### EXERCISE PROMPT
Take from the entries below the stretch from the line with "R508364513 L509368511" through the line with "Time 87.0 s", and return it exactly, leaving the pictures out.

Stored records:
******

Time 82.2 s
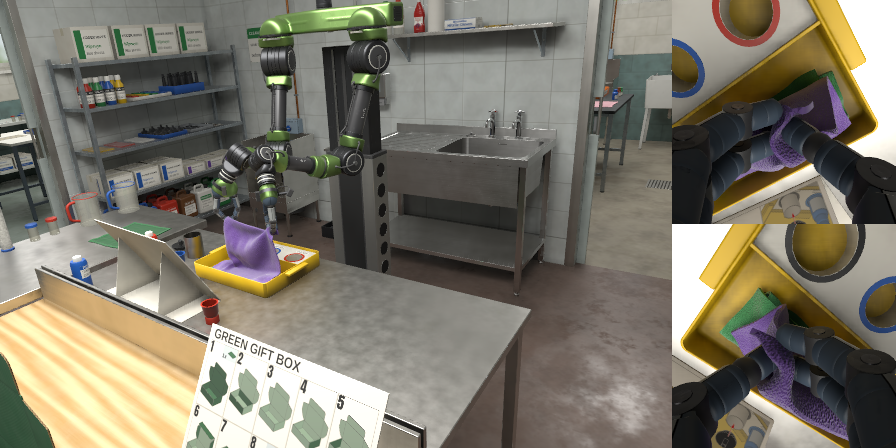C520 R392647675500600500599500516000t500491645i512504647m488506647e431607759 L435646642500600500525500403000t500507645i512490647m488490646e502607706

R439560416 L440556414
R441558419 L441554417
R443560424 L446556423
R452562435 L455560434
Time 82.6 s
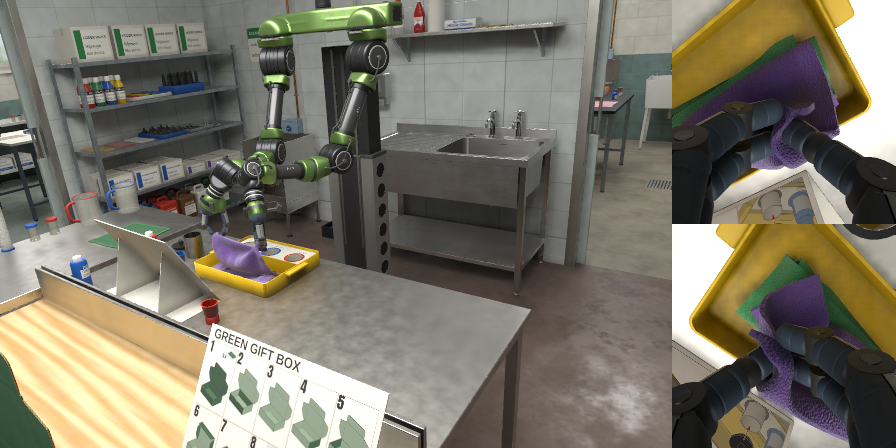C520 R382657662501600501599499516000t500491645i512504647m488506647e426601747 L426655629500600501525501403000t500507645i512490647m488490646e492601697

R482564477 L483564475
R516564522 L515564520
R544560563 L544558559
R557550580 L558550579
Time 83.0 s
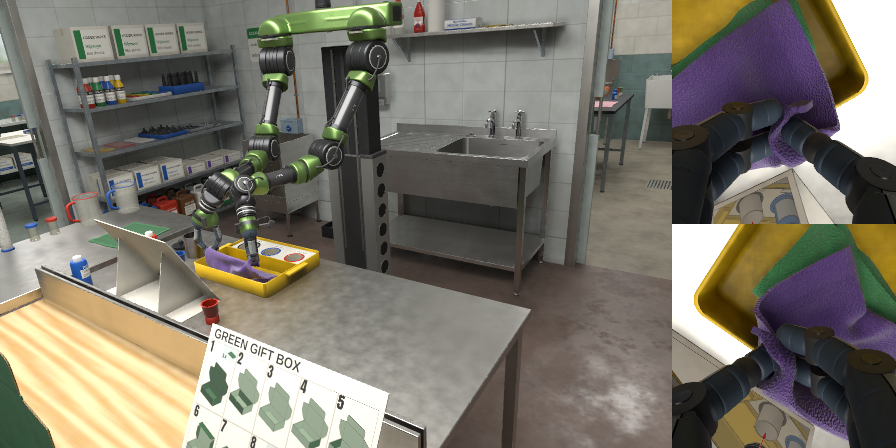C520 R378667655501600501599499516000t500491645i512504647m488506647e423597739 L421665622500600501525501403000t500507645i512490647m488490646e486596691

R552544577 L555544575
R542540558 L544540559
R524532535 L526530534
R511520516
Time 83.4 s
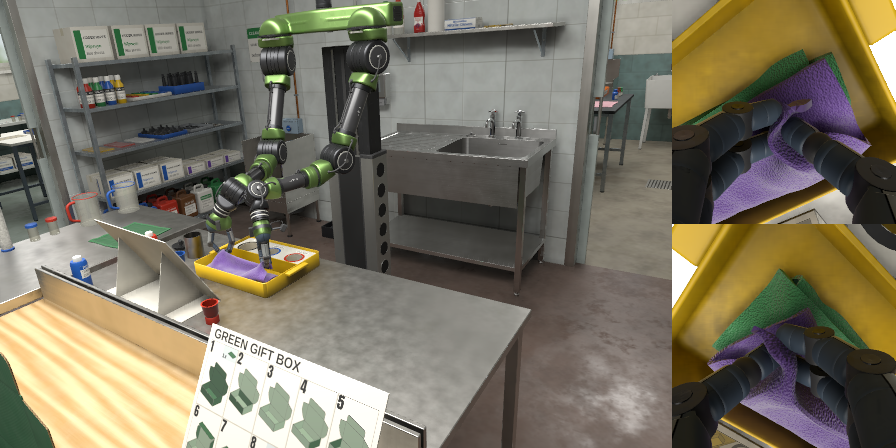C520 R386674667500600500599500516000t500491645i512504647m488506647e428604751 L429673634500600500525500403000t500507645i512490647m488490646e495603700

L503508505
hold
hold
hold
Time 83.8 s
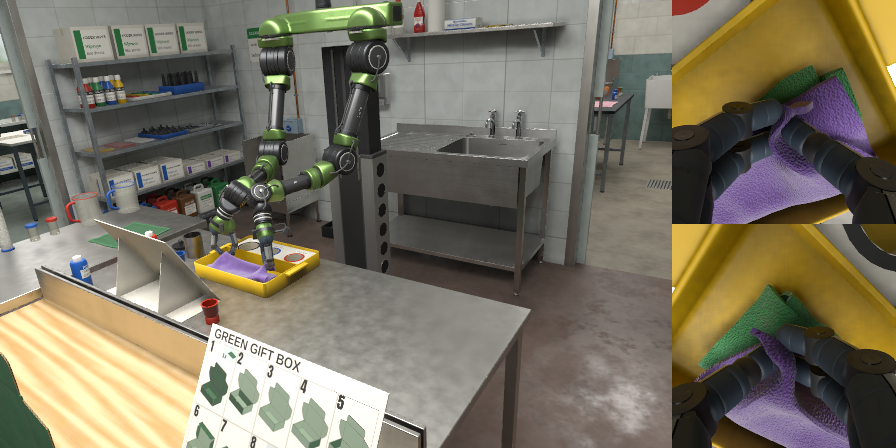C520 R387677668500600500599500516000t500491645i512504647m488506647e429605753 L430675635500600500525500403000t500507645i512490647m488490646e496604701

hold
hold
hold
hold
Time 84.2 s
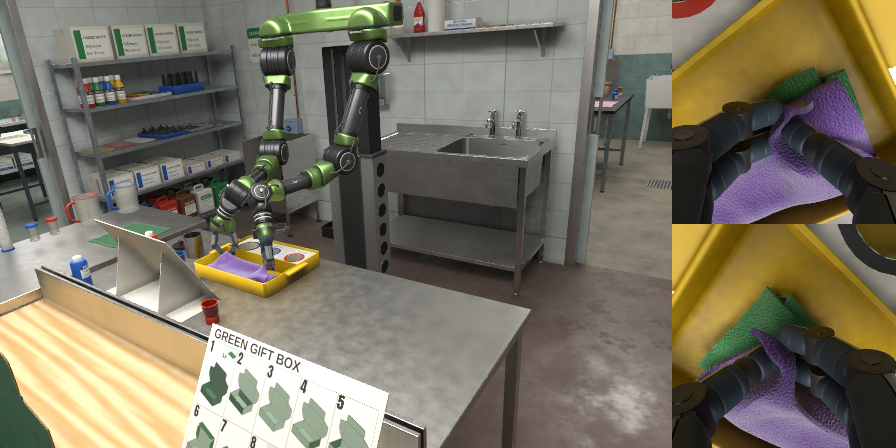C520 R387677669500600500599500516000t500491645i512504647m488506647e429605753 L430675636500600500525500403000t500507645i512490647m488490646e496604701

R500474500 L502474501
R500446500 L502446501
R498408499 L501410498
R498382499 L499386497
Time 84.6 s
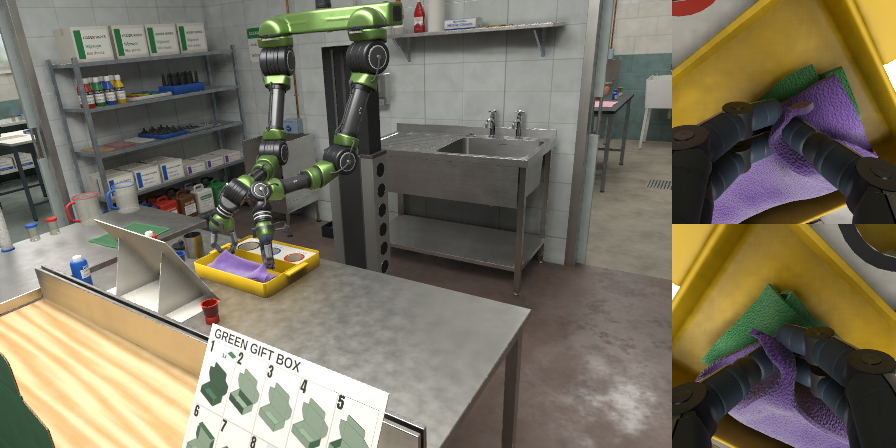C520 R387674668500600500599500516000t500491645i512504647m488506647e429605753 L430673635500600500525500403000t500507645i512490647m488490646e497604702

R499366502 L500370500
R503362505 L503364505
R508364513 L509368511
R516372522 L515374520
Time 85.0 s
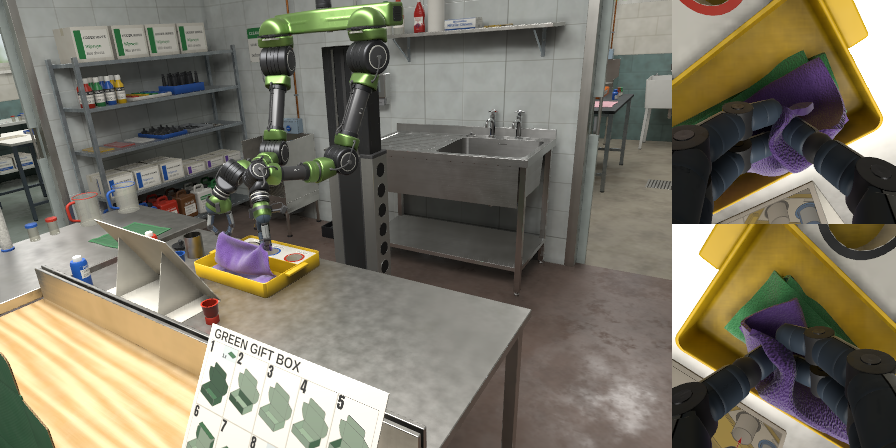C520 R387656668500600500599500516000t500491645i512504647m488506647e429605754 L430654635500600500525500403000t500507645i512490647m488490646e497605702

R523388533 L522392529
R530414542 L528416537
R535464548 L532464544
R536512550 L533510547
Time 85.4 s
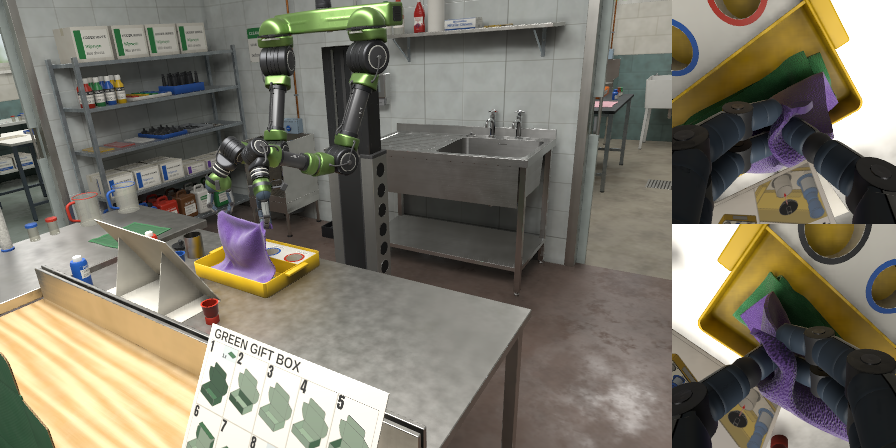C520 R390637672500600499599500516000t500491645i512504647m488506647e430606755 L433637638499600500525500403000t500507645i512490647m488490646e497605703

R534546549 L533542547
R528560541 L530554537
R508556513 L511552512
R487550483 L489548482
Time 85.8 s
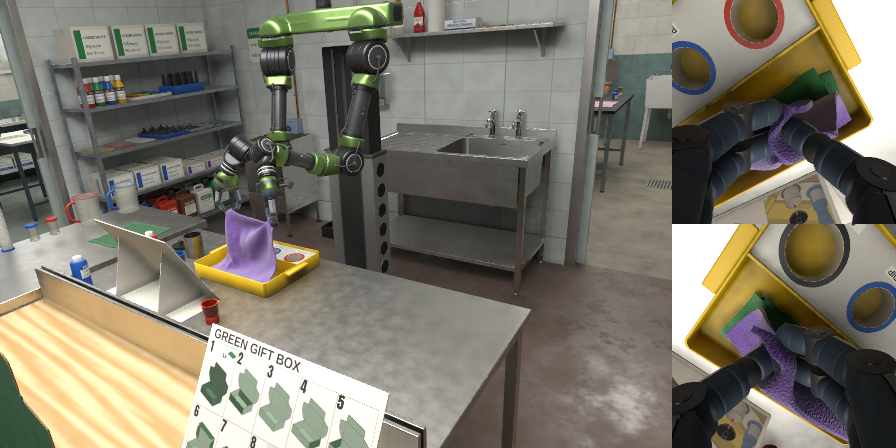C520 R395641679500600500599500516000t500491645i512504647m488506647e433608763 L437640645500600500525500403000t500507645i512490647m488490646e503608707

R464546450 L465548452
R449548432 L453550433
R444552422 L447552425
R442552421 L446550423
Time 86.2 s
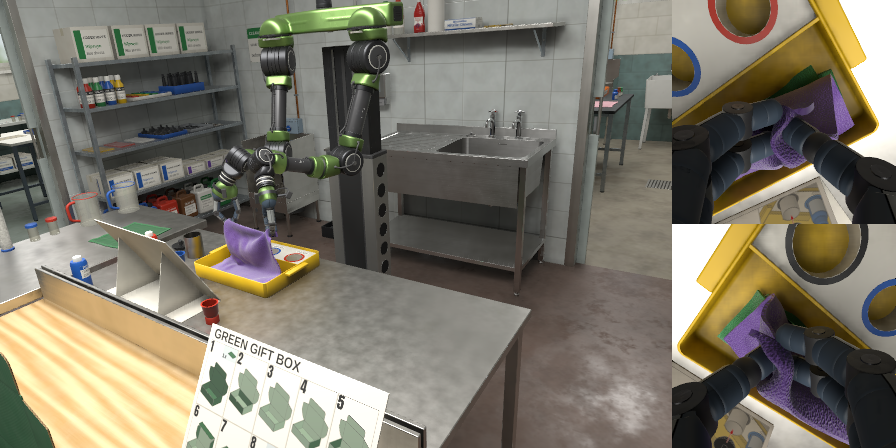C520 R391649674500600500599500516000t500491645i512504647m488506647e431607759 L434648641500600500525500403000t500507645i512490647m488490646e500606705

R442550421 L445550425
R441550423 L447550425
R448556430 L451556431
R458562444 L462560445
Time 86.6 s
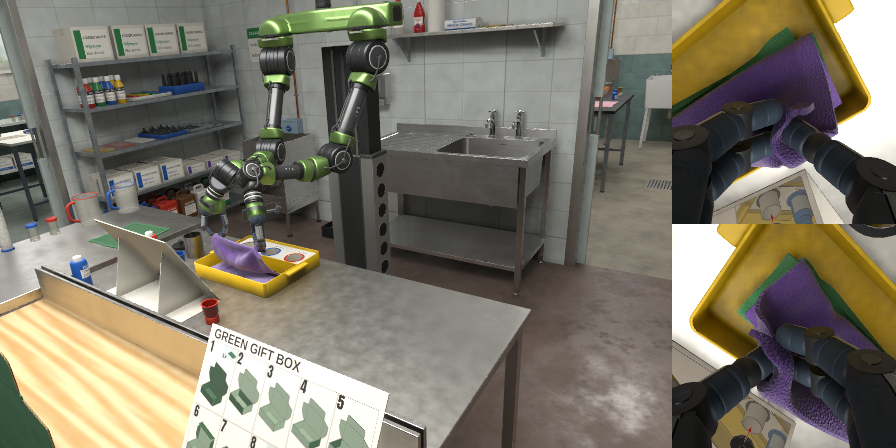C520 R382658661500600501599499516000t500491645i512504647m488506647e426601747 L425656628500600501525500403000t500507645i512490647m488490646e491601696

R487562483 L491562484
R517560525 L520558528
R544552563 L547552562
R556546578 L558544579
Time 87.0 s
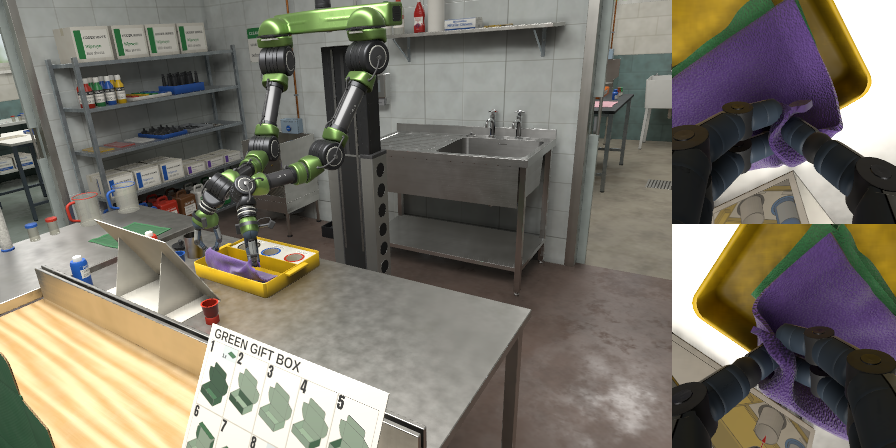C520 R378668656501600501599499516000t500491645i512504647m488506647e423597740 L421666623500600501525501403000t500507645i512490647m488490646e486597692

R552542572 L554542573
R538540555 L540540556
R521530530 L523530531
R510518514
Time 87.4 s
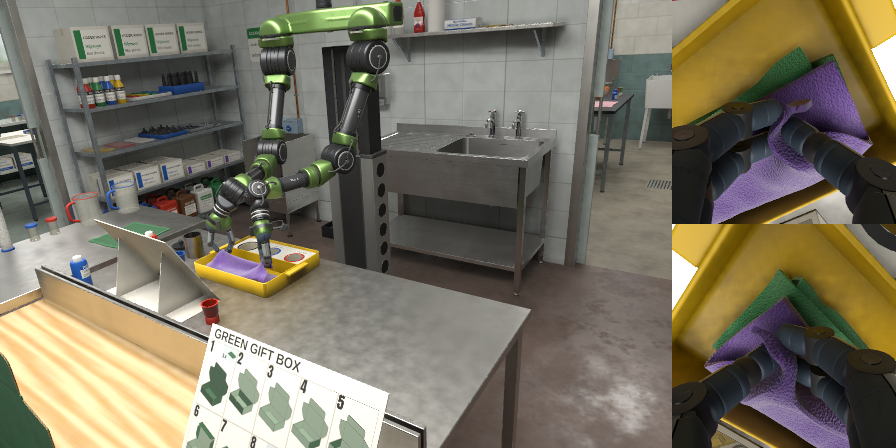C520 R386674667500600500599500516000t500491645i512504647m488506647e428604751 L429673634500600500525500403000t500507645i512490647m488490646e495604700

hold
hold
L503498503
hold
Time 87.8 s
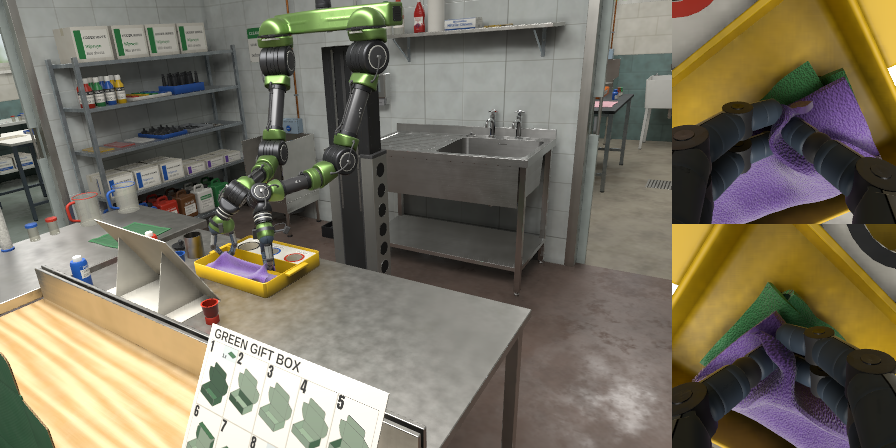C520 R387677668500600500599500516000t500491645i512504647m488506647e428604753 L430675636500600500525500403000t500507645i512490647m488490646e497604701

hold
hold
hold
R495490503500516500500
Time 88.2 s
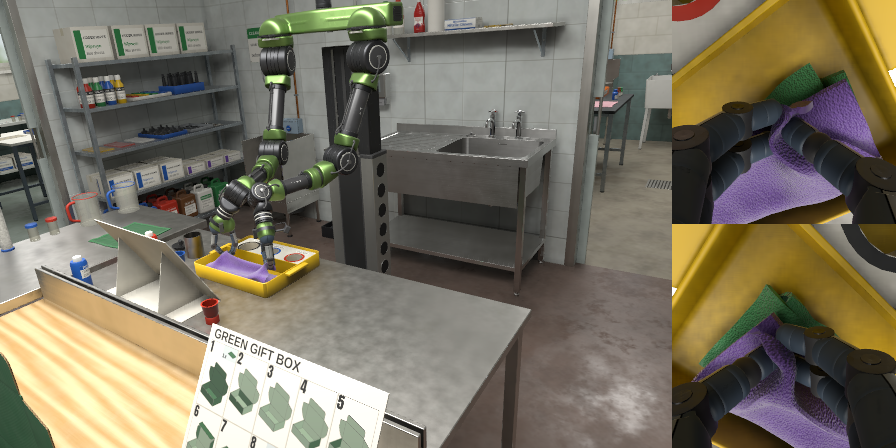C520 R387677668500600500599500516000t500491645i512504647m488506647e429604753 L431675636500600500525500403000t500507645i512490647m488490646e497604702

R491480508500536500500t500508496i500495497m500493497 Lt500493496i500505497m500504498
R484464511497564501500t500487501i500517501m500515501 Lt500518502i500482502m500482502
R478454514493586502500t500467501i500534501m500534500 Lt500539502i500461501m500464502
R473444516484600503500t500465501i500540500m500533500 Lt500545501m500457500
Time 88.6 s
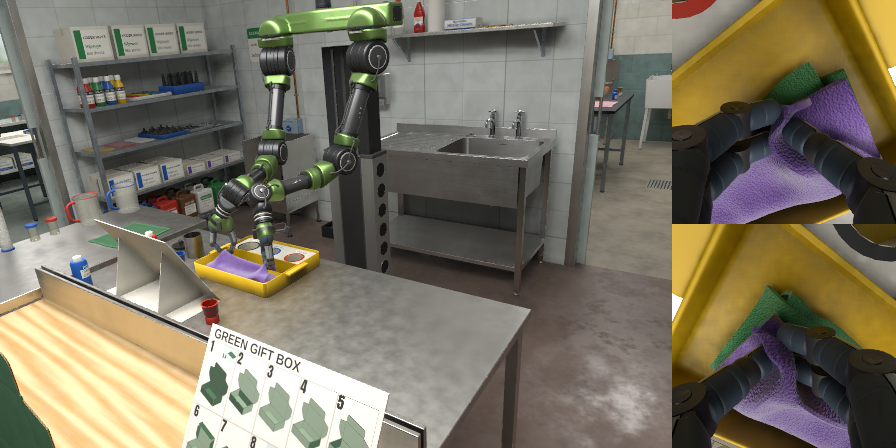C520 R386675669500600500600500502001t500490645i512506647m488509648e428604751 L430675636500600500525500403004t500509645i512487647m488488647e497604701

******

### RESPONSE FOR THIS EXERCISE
R508364513 L509368511
R516372522 L515374520
Time 85.0 s
C520 R387656668500600500599500516000t500491645i512504647m488506647e429605754 L430654635500600500525500403000t500507645i512490647m488490646e497605702

R523388533 L522392529
R530414542 L528416537
R535464548 L532464544
R536512550 L533510547
Time 85.4 s
C520 R390637672500600499599500516000t500491645i512504647m488506647e430606755 L433637638499600500525500403000t500507645i512490647m488490646e497605703

R534546549 L533542547
R528560541 L530554537
R508556513 L511552512
R487550483 L489548482
Time 85.8 s
C520 R395641679500600500599500516000t500491645i512504647m488506647e433608763 L437640645500600500525500403000t500507645i512490647m488490646e503608707

R464546450 L465548452
R449548432 L453550433
R444552422 L447552425
R442552421 L446550423
Time 86.2 s
C520 R391649674500600500599500516000t500491645i512504647m488506647e431607759 L434648641500600500525500403000t500507645i512490647m488490646e500606705

R442550421 L445550425
R441550423 L447550425
R448556430 L451556431
R458562444 L462560445
Time 86.6 s
C520 R382658661500600501599499516000t500491645i512504647m488506647e426601747 L425656628500600501525500403000t500507645i512490647m488490646e491601696

R487562483 L491562484
R517560525 L520558528
R544552563 L547552562
R556546578 L558544579
Time 87.0 s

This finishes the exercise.